In Dalston Monsterzz, this interest in glamour fails him again. Our male protagonist is a person of color, and he is both the reader stand-in, and continually positioned as a loser. One of the people most consistently making fun of him is this white girl running away from her rich stepdad, who it is very clear we are supposed to think is super-cool. Again, if you're being charitable, you can say the racism being reproduced is accidental. Otherwise, you can view it as evidence of the author having some kind of fetish for public humiliation, of which the other evidence would be the decision to publish such a bad book.

The issue is that Mann is not a good enough writer to make his images into something more than what they are, with depth or nuance. The interest in the construct of glamour means that nothing feels truly observed from natural behavior but instead from how people pose. All he has is a visual aesthetic. He has undoubtedly spent time with people being themselves, but he has chosen not to take any lessons away from those moments.

There are mainstream superhero artists whose work readily betrays its origins in traced pornography. Dilraj Mann's fashion magazine aesthetic may be slightly more benign in the charge it gives its female characters, but it's no more capable at granting characters the appearance of interiority, past the mediated presentations of self.
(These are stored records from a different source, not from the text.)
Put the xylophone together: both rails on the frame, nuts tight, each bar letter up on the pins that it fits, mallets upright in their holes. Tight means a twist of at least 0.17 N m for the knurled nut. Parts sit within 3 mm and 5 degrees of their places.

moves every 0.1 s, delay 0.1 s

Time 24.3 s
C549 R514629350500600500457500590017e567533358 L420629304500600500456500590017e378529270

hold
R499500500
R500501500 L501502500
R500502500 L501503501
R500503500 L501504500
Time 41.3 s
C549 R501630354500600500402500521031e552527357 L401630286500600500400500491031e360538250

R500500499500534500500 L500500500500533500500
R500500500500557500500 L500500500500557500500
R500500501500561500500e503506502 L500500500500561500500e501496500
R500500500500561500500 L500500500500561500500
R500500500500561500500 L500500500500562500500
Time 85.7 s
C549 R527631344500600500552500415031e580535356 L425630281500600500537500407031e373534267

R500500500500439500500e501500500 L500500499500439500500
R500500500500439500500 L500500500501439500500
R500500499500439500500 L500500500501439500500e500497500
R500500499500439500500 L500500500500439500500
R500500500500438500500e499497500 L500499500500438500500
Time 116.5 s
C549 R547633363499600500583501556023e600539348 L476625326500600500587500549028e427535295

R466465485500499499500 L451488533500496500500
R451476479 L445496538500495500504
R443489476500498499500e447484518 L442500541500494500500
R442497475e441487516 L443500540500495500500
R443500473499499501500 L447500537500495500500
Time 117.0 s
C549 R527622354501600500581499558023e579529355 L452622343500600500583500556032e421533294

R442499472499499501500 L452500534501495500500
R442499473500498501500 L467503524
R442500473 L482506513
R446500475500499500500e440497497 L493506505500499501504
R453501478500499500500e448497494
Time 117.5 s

One of the most galling things about Dalston Monsterzz, beyond any storytelling choices, is that the characters are so dumb and unlikable. If a character croaking out "my boobs" from off-panel after a fight counts as a joke, the jokes are unfunny. There are SO MANY characters, and they're all shitty to each other, all the time. (Two of the more prominent supporting characters are dating but don't exchange any tender words to each other in the entire book.) All character motivations are thin and base, even if obfuscations occasionally point in the direction of something more complicated for a second or two. Details of plot and world-building are nonsensical or contradictory. The layouts and storytelling are marred by unnecessary details.

The best thing about the book is its color palette. The thumbnails of spreads at the publisher's website will give you a positive impression. You will enjoy the book the most if you look at it at a distance past the point of the text's legibility.